The technical nature of this vulnerability aligns with CWE-416, which describes the use of freed memory condition, and operates under the broader category of memory safety issues that have plagued web browsers for years. When an attacker crafts malicious JavaScript code that triggers the Event::currentTarget function with specific timing and memory manipulation, the browser's memory management system can be forced to access memory that has already been freed and potentially reallocated. This creates a dangerous state where the application may crash due to invalid memory access or potentially execute arbitrary code if the freed memory contains attacker-controlled data.

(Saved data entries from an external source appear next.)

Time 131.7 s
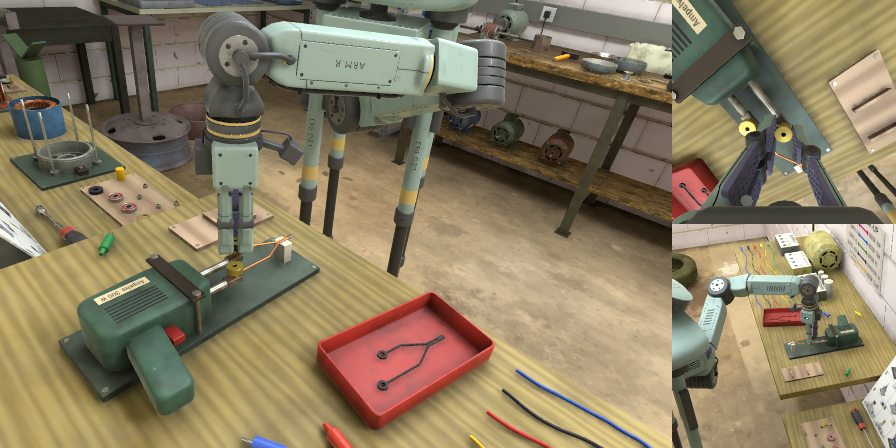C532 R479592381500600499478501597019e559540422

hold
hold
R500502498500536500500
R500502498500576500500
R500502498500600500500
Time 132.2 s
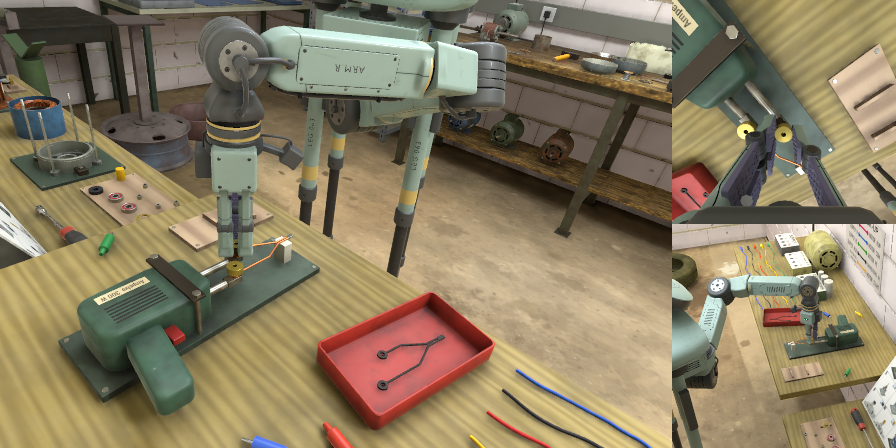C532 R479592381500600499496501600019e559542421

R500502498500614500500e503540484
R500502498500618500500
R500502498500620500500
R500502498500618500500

The operational impact of this vulnerability extends beyond simple denial of service, as indicated by the description mentioning "possibly have unspecified other impact." In practice, such use-after-free conditions can lead to application crashes that disrupt user experience, but more concerning is the potential for privilege escalation or remote code execution depending on the memory layout and the specific nature of the freed memory block. The vulnerability affects Google Chrome versions prior to 38.0.2125.101, representing a significant window of exposure for users who had not yet updated their browsers. Attackers could leverage this vulnerability through various attack vectors including malicious websites, phishing campaigns, or compromised web applications that would execute the crafted JavaScript code in the victim's browser context.
From an attacker's perspective, this vulnerability fits within the ATT&CK framework under the technique T1059.007 for JavaScript execution and potentially T1070.004 for system binary proxy execution if the browser process is compromised. The exploitation requires a user to visit a malicious website or interact with compromised content, making it a client-side attack that relies on social engineering or compromise of web infrastructure. The vulnerability's impact on browser security architecture demonstrates the critical importance of maintaining up-to-date software, as the fix in Chrome 38.0.2125.101 involved proper memory management and validation of Event object references. Organizations should prioritize immediate patching of affected systems and implement browser security measures such as content security policies and sandboxing to mitigate potential exploitation attempts. The vulnerability also highlights the need for continuous security assessments of browser components and the importance of following secure coding practices to prevent memory safety issues in complex software systems.